To ask the Secretary of State for Health and Social Care, what assessment he has made of the potential impact of (a) the Voluntary Scheme for Branded Medicines Pricing and Access and (b) the introduction of the severity modifier on decisions of companies to launch medicines in the UK.
Answered on
13 July 2023
The National Institute for Health and Care Excellence (NICE) is able to recommend the vast majority of cancer medicines it appraises and its approval rate for cancer medicines has consistently been around 90%. NICE concluded a comprehensive review of its methods in January 2022 and has introduced a number of changes that will make its processes fairer and faster, and ensure they provide more equitable access for those with severe diseases. This includes a broader severity modifier to replace the end of life modifier. Analysis carried out by NICE in the development of the modifier indicates that the vast majority of cancer medicines that would be eligible for the end of life modifier would also be eligible for a weighting under the severity modifier. NICE recently reviewed the topics appraised using its new methods and found that of the seven pieces of final guidance published up until December 2022, all seven make positive recommendations. NICE also found that the severity modifier supported a positive recommendation where it was accepted, and plans to further review the implementation of its methods towards the end of 2023.

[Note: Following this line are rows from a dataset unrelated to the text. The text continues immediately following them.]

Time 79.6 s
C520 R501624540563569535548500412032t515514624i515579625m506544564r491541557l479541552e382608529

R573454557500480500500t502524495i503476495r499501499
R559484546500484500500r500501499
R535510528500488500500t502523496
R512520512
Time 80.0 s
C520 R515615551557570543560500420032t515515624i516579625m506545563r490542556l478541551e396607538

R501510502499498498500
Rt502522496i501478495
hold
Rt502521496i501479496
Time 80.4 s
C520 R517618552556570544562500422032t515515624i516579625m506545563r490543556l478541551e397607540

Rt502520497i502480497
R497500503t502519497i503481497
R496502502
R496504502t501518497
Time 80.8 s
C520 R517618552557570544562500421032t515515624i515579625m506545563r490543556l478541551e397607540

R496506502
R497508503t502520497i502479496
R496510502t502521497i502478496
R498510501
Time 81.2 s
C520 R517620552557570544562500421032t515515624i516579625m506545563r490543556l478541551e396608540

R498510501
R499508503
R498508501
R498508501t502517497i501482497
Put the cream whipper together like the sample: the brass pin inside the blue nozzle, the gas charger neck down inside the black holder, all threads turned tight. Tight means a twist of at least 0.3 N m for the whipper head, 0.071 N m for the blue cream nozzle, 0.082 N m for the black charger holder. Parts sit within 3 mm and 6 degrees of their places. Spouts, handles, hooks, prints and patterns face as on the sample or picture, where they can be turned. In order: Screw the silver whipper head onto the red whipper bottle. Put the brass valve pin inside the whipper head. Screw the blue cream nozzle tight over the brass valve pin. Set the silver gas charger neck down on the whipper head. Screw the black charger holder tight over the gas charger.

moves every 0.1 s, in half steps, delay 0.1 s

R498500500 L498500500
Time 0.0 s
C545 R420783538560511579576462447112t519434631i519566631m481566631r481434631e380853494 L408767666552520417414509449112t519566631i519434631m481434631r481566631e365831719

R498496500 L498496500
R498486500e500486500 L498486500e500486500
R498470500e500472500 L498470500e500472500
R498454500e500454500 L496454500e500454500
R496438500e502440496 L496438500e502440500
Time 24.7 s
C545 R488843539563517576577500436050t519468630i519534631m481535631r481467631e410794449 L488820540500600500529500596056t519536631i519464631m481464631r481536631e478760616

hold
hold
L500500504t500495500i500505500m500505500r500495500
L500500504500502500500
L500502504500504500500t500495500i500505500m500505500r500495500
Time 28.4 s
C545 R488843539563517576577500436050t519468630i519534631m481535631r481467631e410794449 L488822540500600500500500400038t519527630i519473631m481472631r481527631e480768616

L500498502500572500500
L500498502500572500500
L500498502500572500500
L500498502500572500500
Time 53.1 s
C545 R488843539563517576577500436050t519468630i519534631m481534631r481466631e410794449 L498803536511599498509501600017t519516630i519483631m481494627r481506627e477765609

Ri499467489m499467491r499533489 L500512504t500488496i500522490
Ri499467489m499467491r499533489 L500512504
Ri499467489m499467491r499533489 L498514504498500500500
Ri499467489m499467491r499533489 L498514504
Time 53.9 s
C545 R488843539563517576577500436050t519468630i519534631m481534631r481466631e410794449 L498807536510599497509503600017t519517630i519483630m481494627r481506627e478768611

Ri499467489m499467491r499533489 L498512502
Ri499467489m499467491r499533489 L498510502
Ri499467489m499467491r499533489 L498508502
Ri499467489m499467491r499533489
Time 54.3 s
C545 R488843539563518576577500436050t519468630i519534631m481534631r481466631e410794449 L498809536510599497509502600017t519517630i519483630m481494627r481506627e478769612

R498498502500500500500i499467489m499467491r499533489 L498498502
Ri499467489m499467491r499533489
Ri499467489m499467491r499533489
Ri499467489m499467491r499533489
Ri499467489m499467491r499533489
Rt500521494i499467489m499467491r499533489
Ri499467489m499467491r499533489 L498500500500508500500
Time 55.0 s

New innovative medicines do not pay the voluntary scheme for branded medicines pricing and access (VPAS) rebate rate for the first three years after marketing authorisation. The National Health Service is a unique proposition for global life sciences companies. With a single commercial deal, a company can have access to a market of over 55 million people. A recent report from the Pharmaceutical Research and Manufacturers of America found that between 2012 and 2021, the United Kingdom was consistently in the top three G20 countries for availability and speed of access to new medicines.